The robots revolutionising agriculture

The robots revolutionising agriculture
    Having a robot to do all of your gardening jobs may be a long way off, but that isn't stopping technology experts from developing new ways to bring technology into the world of horticulture.

Robot lawnmowers already exist, cloud computing can regulate hydroponics systems and the Massachusetts Institute of Technology (MIT) is developing a fully-automated robot garden.

Charles Grinnell is an expert pioneering new gardening techniques. He's certainly used to being at the cutting-edge of new developments, having worked on the largest particle detector ever constructed at the European Centre for Nuclear Research (CERN).

Not content with having helped to develop the machine that confirmed the existence of the Higgs boson particle, he's turned his intellect to the world of robot gardening.

His robots play a crucial role in the US agriculture industry, which is currently experiencing labour shortages. They are able to carry out a large number of tasks and free up human labour for other duties.

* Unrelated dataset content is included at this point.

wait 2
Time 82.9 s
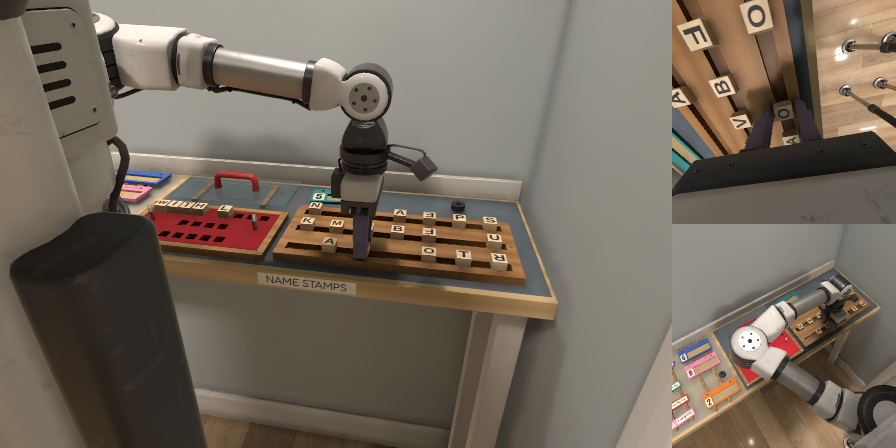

Supervisors have to define the parameters for the machines such as the size of the plant being moved, the width of the field, the spacing between the plants, and the new configuration required for the fauna, VB News reports.

Once these have been established, the robots use an array of 20 on-board sensors to help them carry out their lifting and carrying tasks while avoiding any obstacles. 

Behaviour-based programming, developed by the MIT, enables the machines to keep track of a number of different factors, such as changing environmental conditions, simultaneously. 

Mr Grinnell says the robots are normally well received by human workers. "These are tasks that the workers don't enjoy doing. The robot does all the repetitive and physically challenging parts of the job," he said. 

"People do the more interesting things which are much harder for a robot to do. The workers turn into robot supervisors and they love it!"

His ambitions are to go even further, developing robots that carry out tasks like watering, spraying and trimming plants.

As nurseries don't have the means to treat each plant individually, they often end up wasting resources such as fertilisers – but robots could help solve this problem.

A new watering robot is set to go on the market this year. Looks like the robo-revolution is well underway.